L’utilisation massive des noms et des adjectifs dérivés confère au discours un ton solennel ou une note
d’emphase. D’ailleurs, l’italien aime l’ampleur rhétorique et l’abstraction conceptuelle.
Selon Scavée et Intravaia, il existe une approche particulière de la réalité qui est commune à l’ensemble d’une
collectivité linguistique et qui se reflète dans l’usage stylistique. En étudiant le français et l’italien, les deux
linguistes sont arrivés à la conclusion que le recours à l’abstraction est devenu « une sorte d’approche naturelle
de la réalité qui est très caractéristique de la mentalité italienne » et ont appelé cette tendance le complexe de
Benedetto Croce. (1979 : 131)
Conclusion
En étudiant la création de paroles à partir de cas de suffixation présentés ci-dessus nous pouvons dire qu’il
existe de nombreuses convergences entre les trois langues et une forte ressemblance entre les suffixes. Les
similitudes sont dues principalement à l’origine latine de ces langues.
Nous pouvons dégager quand même des divergences. D’abord, même dans les cas où il existe une équivalence
parfaite entre les suffixes (la création de substantifs à l’aide des suffixes -ità, -ité, -itate), le français et le
roumain ne manifestent pas la même aisance que l’italien à former des dérivés. L’opération est possible dans la
plupart des cas, mais on préfère une tournure du type : substantif de sens général + adjectif qui le précise.

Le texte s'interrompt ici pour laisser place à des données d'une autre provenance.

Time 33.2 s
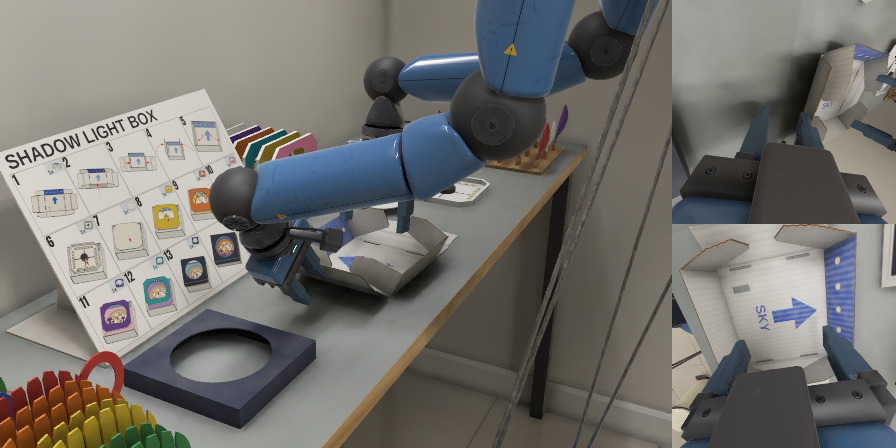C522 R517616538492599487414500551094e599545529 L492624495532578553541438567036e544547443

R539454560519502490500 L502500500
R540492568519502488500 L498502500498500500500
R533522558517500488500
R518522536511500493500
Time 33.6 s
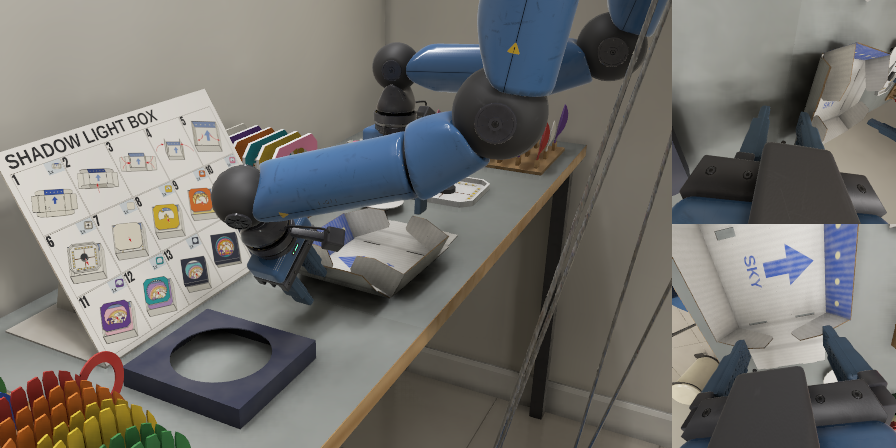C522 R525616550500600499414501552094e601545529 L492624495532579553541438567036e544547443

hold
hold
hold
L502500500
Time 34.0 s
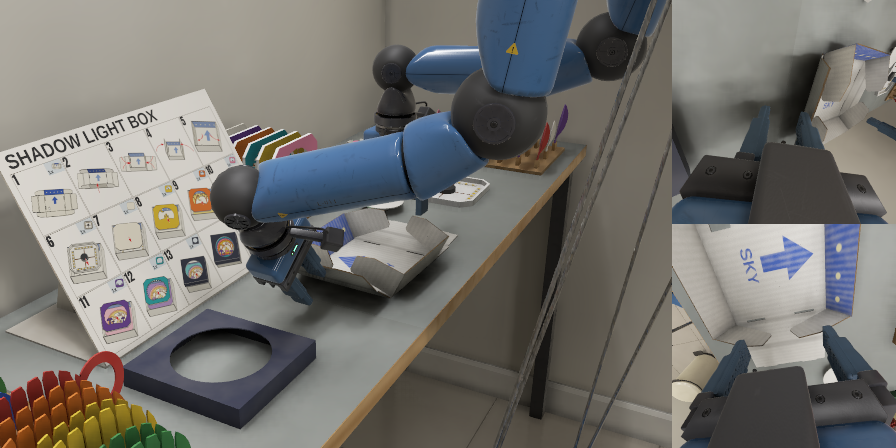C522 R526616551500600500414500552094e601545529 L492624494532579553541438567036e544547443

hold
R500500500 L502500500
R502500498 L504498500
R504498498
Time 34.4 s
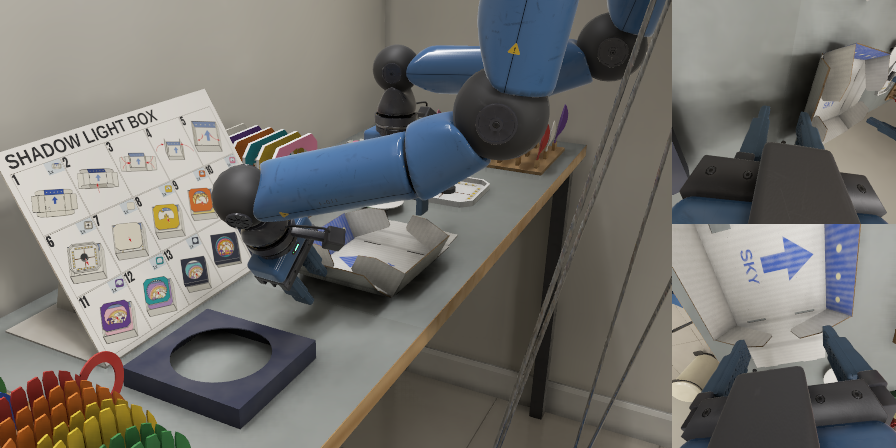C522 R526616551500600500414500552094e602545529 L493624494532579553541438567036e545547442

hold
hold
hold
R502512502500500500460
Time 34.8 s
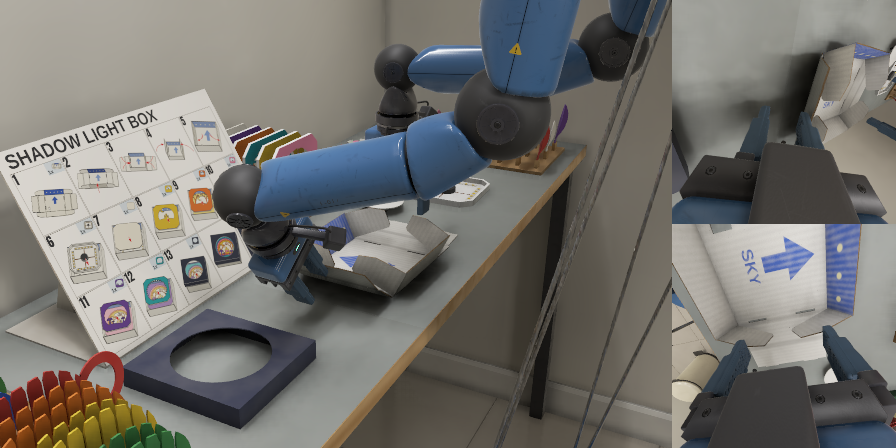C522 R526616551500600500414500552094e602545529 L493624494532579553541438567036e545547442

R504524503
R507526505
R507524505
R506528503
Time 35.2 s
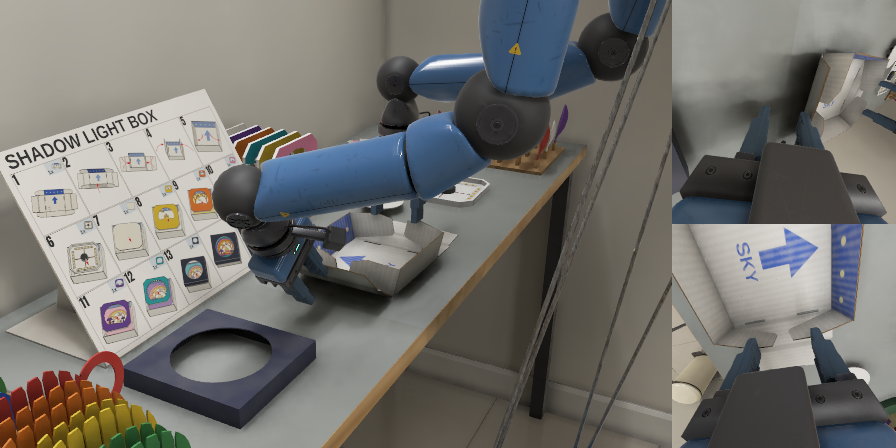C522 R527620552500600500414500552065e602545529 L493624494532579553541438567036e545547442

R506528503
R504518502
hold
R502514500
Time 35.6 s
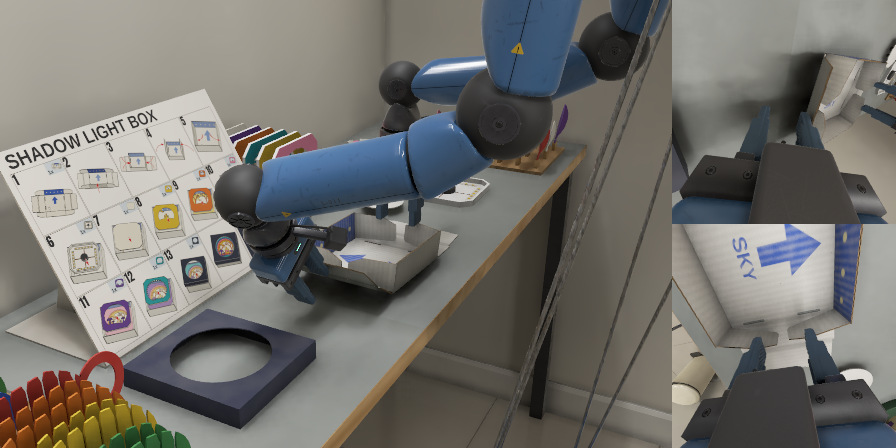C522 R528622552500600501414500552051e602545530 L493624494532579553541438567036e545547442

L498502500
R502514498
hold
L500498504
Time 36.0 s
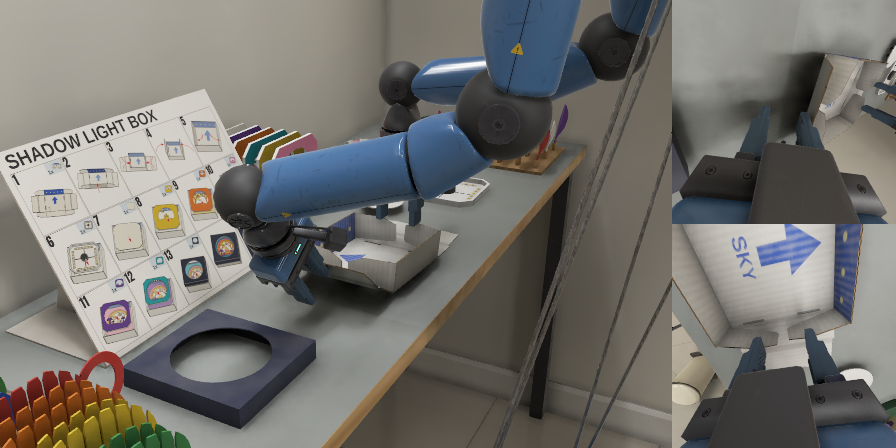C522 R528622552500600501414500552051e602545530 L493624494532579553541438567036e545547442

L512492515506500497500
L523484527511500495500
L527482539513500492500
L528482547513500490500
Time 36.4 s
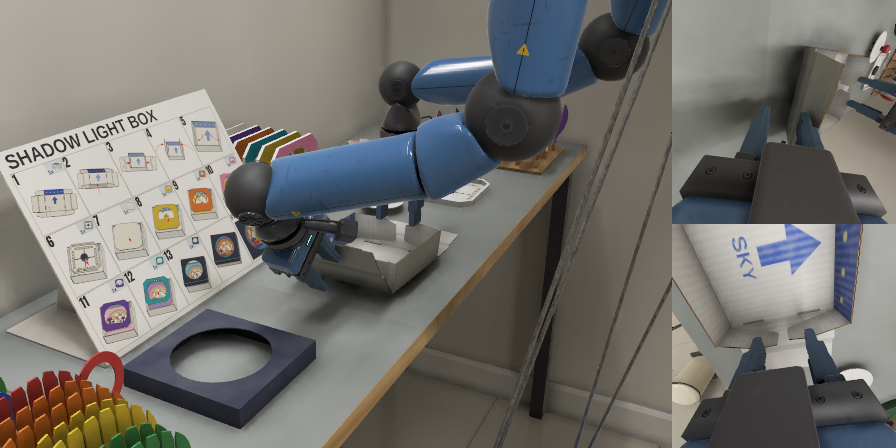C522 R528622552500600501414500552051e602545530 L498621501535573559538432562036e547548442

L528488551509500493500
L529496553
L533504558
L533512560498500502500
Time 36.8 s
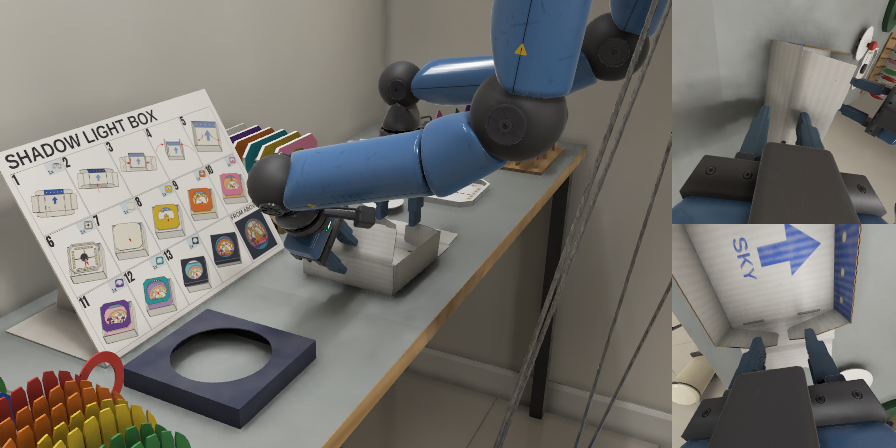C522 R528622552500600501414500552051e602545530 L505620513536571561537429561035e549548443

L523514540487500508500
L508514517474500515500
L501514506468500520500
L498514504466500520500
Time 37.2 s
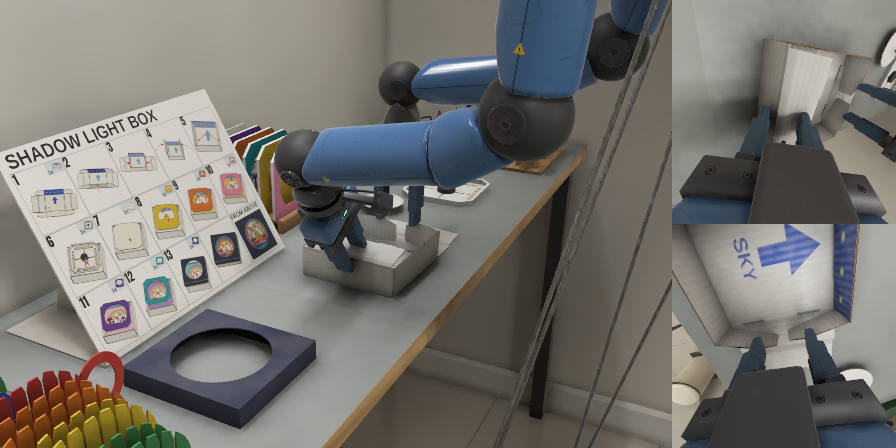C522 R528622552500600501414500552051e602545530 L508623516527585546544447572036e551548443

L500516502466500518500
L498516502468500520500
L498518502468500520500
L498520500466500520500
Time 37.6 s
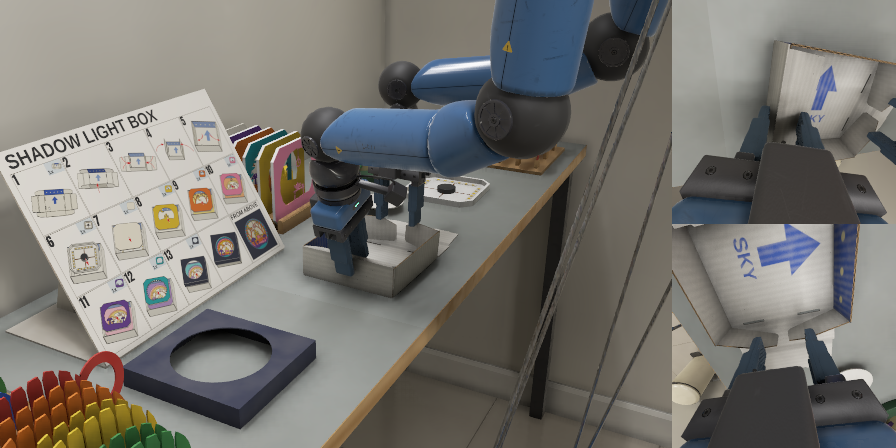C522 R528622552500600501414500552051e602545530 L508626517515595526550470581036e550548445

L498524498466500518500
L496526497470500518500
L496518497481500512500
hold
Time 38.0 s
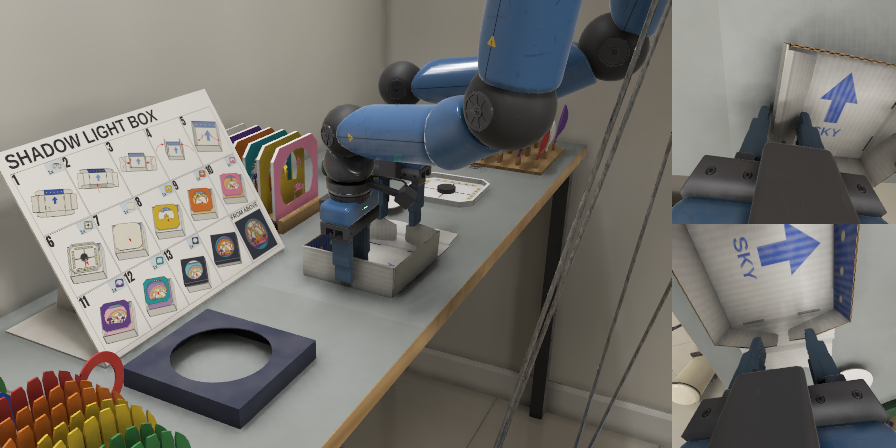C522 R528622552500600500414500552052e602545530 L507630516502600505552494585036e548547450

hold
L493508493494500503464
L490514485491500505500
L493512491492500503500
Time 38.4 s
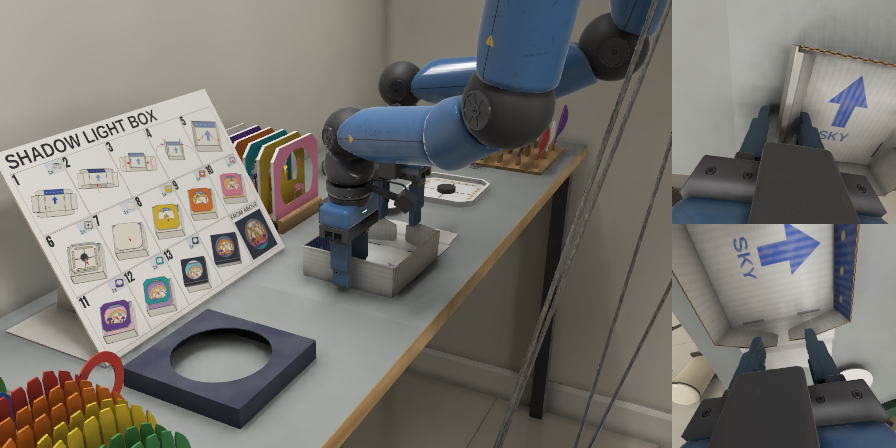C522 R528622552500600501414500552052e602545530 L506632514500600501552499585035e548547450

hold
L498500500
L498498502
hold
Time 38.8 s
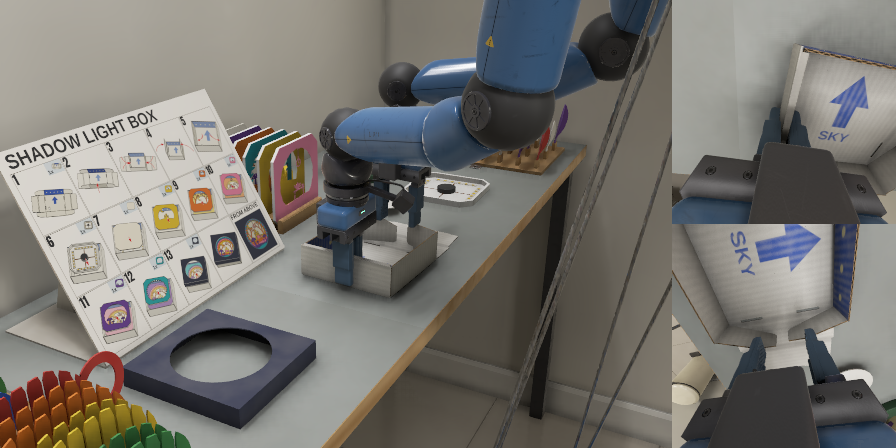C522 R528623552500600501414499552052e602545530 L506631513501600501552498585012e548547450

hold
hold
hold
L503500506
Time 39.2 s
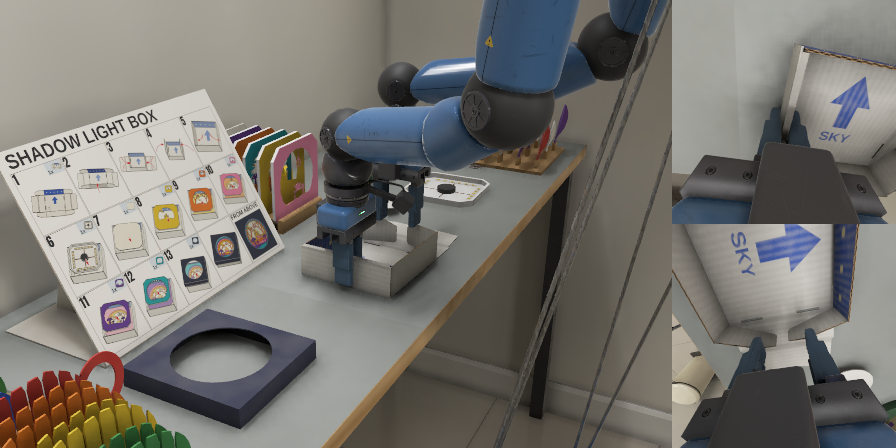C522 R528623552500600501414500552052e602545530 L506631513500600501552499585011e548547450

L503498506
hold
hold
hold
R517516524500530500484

Deuxièmement, l’italien privilégie l’adjectif. En ce qui concerne la formation des adjectifs, l’italien a un
potentiel dérivationnel très grand et manifeste un penchant significatif pour l’abstraction et pour l’expression
elliptique. L’italien utilise l’expression synthétique, le français et le roumain découpent la réalité de façon
analytique.
Par conséquent, il n’y a pas d’équivalence parfaite entre les systèmes morphologiques des trois langues. Une
possible explication en serait l’évolution différente de ces langues et les grands courants qui les ont influencé :
le Classicisme en France et le Baroque en Italie.
Il reste à voir si à l’avenir l’évolution de ces langues suivra la même voie. Il serait intéressant d’étendre
l’analyse au vocabulaire de la technique.